The Broadening Participation in Data Mining Workshop has been a multi-year mentoring endeavour to build the network and exposure of underrepresented participants to careers in data science, machine learning and computer science. This workshop sought to identify additional ways with with we can present a more realistic view of a career in data science whether in a research or industrial setting. Mentoring plays an important role in helping students from underrepresented groups[18] reach their career potential. These students often are first generation undergraduate and graduate students who are facing new academic and career challenges while putting a brave face on these seemingly insurmountable issues in order to reduce concern from their families[19]. They may feel additional pressure from family and close friends to achieve their academic goals as the vanguard of an educational and economic class switch, without the familial understandings of the sacrifices undertaken along the way.

Over the past seven years, our organization has worked to build a community of over 300 past and present BPDM trainees who are contributing to computer and data science endeavours around the world. Here, We demonstrate that by using a modified roadmap mentoring strategy, participants improved their sense of self efficacy, belonging, identity, and their feelings of being part of a team during the workshop. In addition, participant attitudes to computer science were not significantly different before and after the workshop because participants self rated their enthusiasm for computer science and high.
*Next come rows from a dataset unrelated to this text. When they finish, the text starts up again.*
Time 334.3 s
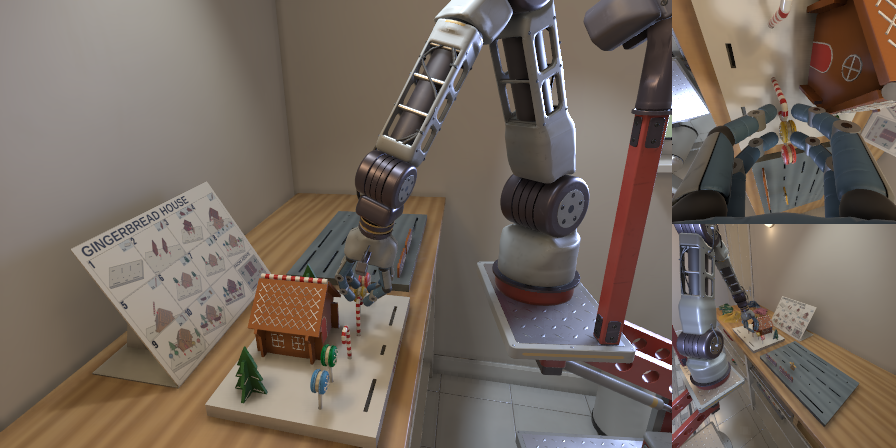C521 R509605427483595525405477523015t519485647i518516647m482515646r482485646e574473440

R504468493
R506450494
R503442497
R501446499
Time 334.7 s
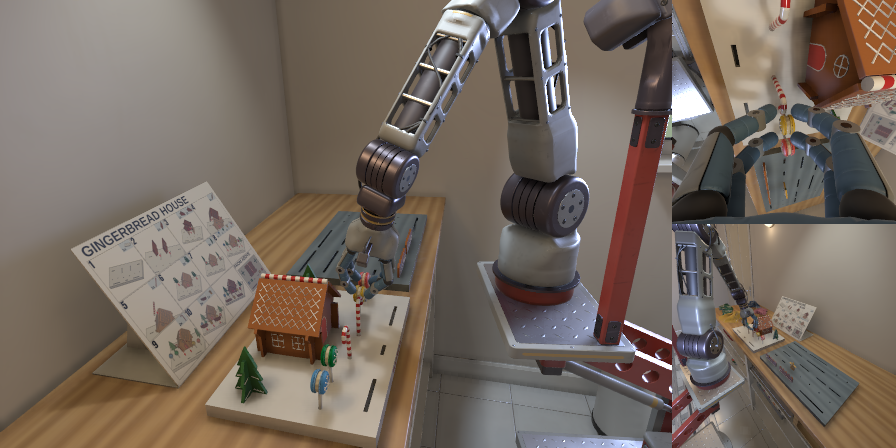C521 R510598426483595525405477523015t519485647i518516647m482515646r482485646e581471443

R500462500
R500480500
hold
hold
It is particularly gratifying to see significant evidence of increased reports of feelings of individual belonging and increased feeling of being part of a team. A sense of belonging has been noted to increase academic retention in geosciences careers[20] for underrepresented women. This suggests that our mentoring strategy could contribute to retention efforts within computer and data science disciplines. In addition, work by Russell showed that including women and ethnic minorities in learning communities can help to increase and prolong their participation in STEM disciplines[21].

A significant theme of our qualitative evaluation was the desire for relatable mentors across multiple dimensions. Mentors who provided students with a career path that they could follow were admired, but mentors who were willing to honestly address the difficulties inherent in undergraduate or graduate education were consistently referred to as providing more meaningful mentorship to participants. These mentors showed students that the training, economic, and personal obstacles are not impossible to overcome while concurrently helping participants manage their levels of frustration and expectations.
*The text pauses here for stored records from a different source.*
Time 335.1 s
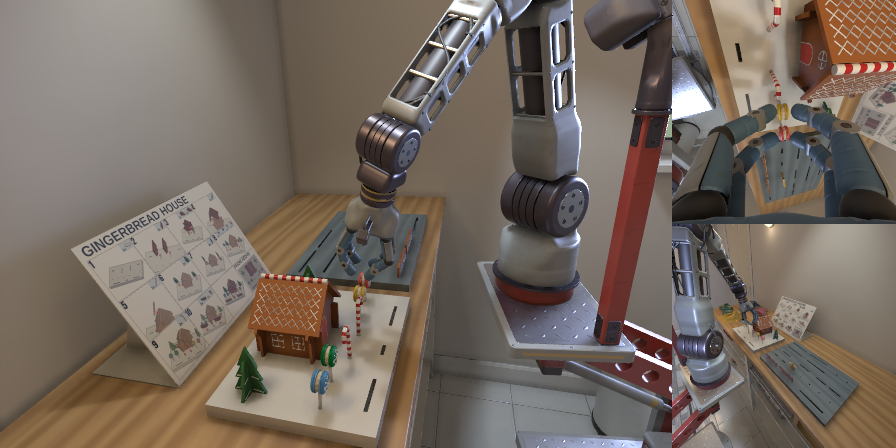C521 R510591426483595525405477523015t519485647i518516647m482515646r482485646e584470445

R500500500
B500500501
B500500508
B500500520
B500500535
Each year, student participants are encouraged to participate in the planning of the subsequent year’s BPDM workshop to infuse the workshop with novel ideas garnered directly from trainees who are currently experiencing the rigors of computer or data science education. We also post opportunities for participants to engage in other mentoring opportunities such as conferences, training opportunities, internships, and workshops. These additional training opportunities allow participants to develop additional skills that can help to improve their engagement in this discipline.

Finally, we hope to continue to extend our mentoring studies to gain deeper insights relating to what mentoring activities can contribute to increasing the number of underrepresented groups who are able to make it to the computer science domain table and are able to be retained at that table. In particular we would like to evaluate the effect of our year round mentoring activities on feelings of well being within computer science domain areas.


We thank the 2019 organizing committee of the Broadening Participation in Data Mining Workshop. We especially thank Orlando Ferrer and Caitlin Kuhlman for important discussions in the development of BPDM’s mentoring plan. Finally we thank Audrey Rorrer and Breanna Spencer for their evaluation efforts as part of Google’s Explore Computer Science Research Grant for Undergraduate Women.